Garissa University Reopens 9 Months After Islamists Slaughtered 150 Christian Students

People look a board displaying the pictures of some of the students who were killed by gunmen at Garissa University College, as Kenyans continue to pay their respects at the "Freedom Corner" in Kenya's capital Nairobi, April 9, 2015. |

Garissa University College in Kenya, which suffered a mass terror attack resulting in the deaths of close to 150 Christian students, has officially reopened nine months later.

BBC News reported that staff and students are expected back on campus next week, as the college and indeed the entire country hopes to continue on the path to recovery.

The terror attack on April 2, 2015, was carried out by militants from Somalia's al-Shabaab extremist organization, in which gunmen stormed the college, held it hostage for more than 10 hours, and separated Christian from Muslim students. As many as 148 people were dead at the end, mainly Christian students.

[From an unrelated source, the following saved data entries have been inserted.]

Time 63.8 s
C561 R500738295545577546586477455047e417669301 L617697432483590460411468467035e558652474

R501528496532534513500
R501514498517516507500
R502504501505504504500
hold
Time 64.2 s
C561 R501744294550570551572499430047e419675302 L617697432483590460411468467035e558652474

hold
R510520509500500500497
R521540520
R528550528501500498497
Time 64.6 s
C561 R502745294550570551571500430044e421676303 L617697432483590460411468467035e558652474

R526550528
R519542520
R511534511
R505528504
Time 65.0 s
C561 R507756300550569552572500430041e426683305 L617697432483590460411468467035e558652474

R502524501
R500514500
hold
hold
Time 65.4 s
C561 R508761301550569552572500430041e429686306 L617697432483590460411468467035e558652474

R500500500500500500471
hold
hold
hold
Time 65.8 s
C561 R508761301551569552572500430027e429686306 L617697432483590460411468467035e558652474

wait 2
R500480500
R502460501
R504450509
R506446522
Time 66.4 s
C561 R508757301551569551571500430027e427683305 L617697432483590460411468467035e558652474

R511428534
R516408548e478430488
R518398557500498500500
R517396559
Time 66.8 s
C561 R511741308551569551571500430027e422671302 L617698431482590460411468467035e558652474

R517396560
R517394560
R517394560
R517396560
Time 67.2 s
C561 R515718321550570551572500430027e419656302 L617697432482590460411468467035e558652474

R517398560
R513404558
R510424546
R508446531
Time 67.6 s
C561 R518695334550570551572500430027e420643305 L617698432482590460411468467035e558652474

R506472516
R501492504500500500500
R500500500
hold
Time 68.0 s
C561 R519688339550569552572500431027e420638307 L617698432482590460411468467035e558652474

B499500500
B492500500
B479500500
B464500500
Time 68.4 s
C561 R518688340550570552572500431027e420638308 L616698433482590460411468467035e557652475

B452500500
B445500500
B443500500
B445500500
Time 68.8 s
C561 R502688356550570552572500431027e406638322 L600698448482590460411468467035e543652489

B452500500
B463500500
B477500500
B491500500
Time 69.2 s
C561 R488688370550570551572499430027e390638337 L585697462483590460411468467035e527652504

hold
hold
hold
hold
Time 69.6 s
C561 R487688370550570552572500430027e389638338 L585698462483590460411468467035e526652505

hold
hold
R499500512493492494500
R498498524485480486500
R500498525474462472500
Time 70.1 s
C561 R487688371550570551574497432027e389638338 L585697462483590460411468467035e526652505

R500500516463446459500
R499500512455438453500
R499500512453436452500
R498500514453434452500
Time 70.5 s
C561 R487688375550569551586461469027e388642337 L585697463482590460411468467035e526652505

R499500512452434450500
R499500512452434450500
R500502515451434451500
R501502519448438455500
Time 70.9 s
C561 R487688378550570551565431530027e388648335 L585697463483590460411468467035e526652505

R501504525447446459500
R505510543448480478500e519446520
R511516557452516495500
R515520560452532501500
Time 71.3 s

Roman Catholic Bishop Joseph Alessandro of the Garissa Diocese praised the reopening of the college, though noted it is mainly Muslims that will be returning.

Close to 650 of the students who survived the attack transferred over to a sister campus in Eldoret, western Kenya, to continue their education, and are not expected to return to Garissa, university officials have said.

As part of new security measures, a police post has been set up on campus, while the Kenyan military continues its long campaign along with the African Union to drive out al-Shabaab from the region.

Kenya's Christians have been looking to remember the victims but also move forward from the tragedy. One Christian educator from Garissa, who lost her husband in a separate attack by a Muslim mob, said that the very first thing she did was ask God to show forgiveness.

The woman, identified by the name Gladys, told persecution watchdog group Open Doors in November that praying to God to forgive those who killed her husband "was tough, it was not easy."

"But one thing I had to allow myself to do, I had to allow God to deal with me in pain. The thing that I felt reaching out to me was love. And love these people who had done this. I tried very hard to think about this in my mind, but my heart was leading totally toward love," she added.

Back in December, Garissa Bishop, His Exc. Mgr. Joseph Alexander, praised an incident in which a group of Muslims risked their lives to save fellow Christian bus passengers in another al-Shabaab attack.

A group of militants had attacked a bus near the northeastern village of El Wak with the intention of separating Muslims from the Christians, much like what happened in April's Garissa slaughter, but this time a number of the Muslims stood up to the gunmen and told them "to kill them together or leave them alone."

Passengers said that some of the Muslims also gave the Christian women their hijabs, and helped others hide behind luggage.

"It is a very good thing; a concrete sign that Kenyan Muslims are against violence," the Garissa bishop said.

"The Shabaab now know that they do not have the support of the Muslim community," Alexander added. "We hope that we continue in this direction, because a year ago there was a similar attack that caused a massacre."

Although two people were killed and three others were injured in the attack, Kenyan officials said that the gesture by the Muslim passengers prevented a larger death count.